Uma grande fotografia, para além da sua técnica tem que nos
contar uma história. Despertar emoções, fazer-nos pensar, rir, chorar e questionar o momento para qual olhamos.
Recentemente dei de caras com uma fotografia (a que encabeça este post) do fotógrafo italiano Tommaso Ausili publicada na revista de fotografia "O Mundo da Fotografia Digital", edição de Junho deste ano.
Esta fez-me pensar mesmo muito e fez levantar a velha questão se os animais têm ou não têm alma, se têm percepção da morte ou da sua proximidade.
Admitindo que se existir alma e se os Homens a tiverem, então os animais também a terão e o mesmo se aplica para a questão da morte.
Qualquer pessoa que lide com um animal diariamente dirá isso sem hesitar.
As fotografias de Tommaso Ausili que compõem o seu trabalho Hidden Death, tiradas num matadouro italiano, mostram esse sentimento. Facilmente nos transferimos para as fotografias, humanizamo-las. Identificamos no olhar dos animais o seu desespero, o medo e o stress daquilo que se aproxima. O seu fim.
Mostra igualmente a tortura, a face macabra e fria da morte em grande escala nos matadouros, a sua industrialização.
Quando temos à nossa frente um prato de carne, ou vemos num supermercado as embalagens de carne limpas e bem ordenadas numa prateleira certamente que serão muito raras as vezes que nos questionamos como é que aquela embalagem ou prato de carne chega à nossa frente ou o que está por detrás.
Agora com este trabalho fotográfico de Tommaso Ausili sabemos, e isso é muito desconfortável.
Poucos saberão isto, mas um porco num matadouro enquanto espera no seu corredor de morte, stressa. Sente o que se passa lá à frente, sente a agitação da morte. E esse stress é visível. No momento da sua morte a carne é bastante menos rosada, devido à diminuição de hemoglobina causada pela ansiedade do animal.
A carne tem que ser tingida, tem que ser colorida posteriormente através de um corante (por exemplo hemoglobina em pó) para que o consumidor não note a sua palidez.
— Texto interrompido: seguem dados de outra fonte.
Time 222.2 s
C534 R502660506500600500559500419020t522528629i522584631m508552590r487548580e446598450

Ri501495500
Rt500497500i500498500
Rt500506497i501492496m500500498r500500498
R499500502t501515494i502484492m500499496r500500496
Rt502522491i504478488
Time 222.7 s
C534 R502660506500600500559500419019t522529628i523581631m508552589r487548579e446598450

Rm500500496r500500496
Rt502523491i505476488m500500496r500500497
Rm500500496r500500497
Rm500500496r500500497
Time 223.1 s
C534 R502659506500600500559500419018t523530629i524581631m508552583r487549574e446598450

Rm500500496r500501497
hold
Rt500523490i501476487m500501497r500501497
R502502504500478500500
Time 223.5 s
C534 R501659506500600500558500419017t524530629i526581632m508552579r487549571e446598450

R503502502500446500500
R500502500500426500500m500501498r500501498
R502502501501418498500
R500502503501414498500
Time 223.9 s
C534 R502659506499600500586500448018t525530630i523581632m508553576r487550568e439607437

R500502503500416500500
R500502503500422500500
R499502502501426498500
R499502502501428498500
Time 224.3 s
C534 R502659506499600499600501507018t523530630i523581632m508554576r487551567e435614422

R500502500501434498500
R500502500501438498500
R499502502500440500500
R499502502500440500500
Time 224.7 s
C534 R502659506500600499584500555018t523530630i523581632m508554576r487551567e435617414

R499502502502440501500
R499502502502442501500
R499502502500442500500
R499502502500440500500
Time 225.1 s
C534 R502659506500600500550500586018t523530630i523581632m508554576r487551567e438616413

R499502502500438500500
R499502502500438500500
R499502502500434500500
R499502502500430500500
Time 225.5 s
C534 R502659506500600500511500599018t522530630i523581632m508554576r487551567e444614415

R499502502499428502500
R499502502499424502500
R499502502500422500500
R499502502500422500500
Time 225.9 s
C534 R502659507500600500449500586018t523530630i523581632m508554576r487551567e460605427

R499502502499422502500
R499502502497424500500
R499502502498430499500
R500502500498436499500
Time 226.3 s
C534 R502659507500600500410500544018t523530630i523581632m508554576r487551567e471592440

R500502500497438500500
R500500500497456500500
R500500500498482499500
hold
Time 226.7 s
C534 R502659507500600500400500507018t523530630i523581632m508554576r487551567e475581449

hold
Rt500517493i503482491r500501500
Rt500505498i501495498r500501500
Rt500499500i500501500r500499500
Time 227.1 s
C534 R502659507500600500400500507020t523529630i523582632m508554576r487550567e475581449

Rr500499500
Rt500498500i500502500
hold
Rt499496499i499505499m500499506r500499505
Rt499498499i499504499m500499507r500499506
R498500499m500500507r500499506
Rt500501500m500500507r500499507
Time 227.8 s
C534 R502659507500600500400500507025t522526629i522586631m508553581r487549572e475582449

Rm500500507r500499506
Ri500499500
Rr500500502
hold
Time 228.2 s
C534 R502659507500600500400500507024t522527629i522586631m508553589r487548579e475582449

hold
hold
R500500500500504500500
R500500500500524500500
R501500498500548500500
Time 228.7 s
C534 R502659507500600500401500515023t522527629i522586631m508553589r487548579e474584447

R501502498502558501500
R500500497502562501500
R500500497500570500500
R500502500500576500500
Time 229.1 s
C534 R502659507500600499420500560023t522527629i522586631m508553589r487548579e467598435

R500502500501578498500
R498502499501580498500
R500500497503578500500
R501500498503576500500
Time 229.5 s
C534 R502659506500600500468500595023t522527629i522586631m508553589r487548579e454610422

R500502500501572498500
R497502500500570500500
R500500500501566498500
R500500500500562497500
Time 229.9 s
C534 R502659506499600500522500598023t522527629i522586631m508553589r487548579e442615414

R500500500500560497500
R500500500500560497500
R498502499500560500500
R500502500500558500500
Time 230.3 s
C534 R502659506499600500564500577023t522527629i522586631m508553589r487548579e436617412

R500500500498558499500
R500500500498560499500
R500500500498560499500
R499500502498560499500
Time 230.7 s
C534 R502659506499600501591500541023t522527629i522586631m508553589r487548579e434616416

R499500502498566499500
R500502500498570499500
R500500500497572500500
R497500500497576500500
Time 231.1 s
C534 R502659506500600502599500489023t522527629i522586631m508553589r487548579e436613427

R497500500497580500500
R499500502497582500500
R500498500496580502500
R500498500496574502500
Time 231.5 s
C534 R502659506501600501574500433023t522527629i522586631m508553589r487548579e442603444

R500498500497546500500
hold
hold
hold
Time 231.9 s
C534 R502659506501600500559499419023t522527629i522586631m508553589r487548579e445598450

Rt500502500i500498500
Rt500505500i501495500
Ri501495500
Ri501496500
Mesmo o processo de condução do animal (mamíferos ou não) até ao instante final, é cruel. Frequententente os trabalhadores dos matadouros maltratam o animal durante o percurso e deixam o trabalho de atordoamento ou mesmo de morte incompleto. O animal, ignorado, fica agonizando algum tempo até que a morte chegue.
Na verdade, o sofrimento destes animais inicia-se logo durante a sua criação. São locais de elevada densidade animal, sem luz, sem arejamento, compactados e quase incapazes de se movimentarem. O carregamento dos animais para o transporte é feito violentamente, com agressões, assim como a chegada aos matadouros e respectiva entrada nos corredores da morte.
Na altura da entrega do prémio Sony World Photography Awards 2010, concurso que ganhou com a referida fotografia, Tommaso Ausili declarou:
"No corredor da morte, percorrendo os últimos passos que levam à chamada armadilha, os animais parecem estar conscientes do seu destino iminente. O cheiro da morte está no ar, o medo se espalha entre os animais à espera da sua vez, à medida que eles vêem o animal que está à sua frente desaparecer por detrás deu uma porta de ferro. Os guinchos de terror e o desesperado bater das patas são um sinal inequívoco de que, mesmo para os animais irracionais, uma vez atravessada aquela porta, nenhuma criatura sai viva”.
Não advogo que se passe a praticar alimentação vegetariana com base no argumento da defesa da vida do animal, porque desconhecemos se os vegetais (igualmente seres vivos) também não terão mecanismos de dor e sensação da proximidade da morte. Ou se o acto de os cortar ou arrancar da terra não será igualmente um acto de sofrimento para os mesmos.
Mas claramente advogo e anseio por uma maior respeito pelo animal, pela dignidade da sua morte e pela humanização do seu sacrifício por nós, seres humanos.
A primeira fotografia foi a vencedora do concurso Sony World Photography Awards 2010, ganho pelo fotógrafo italiano Tommaso Ausili, as restantes pertencem à série "Hidden Death" (Morte Oculta) do mesmo fotógrafo.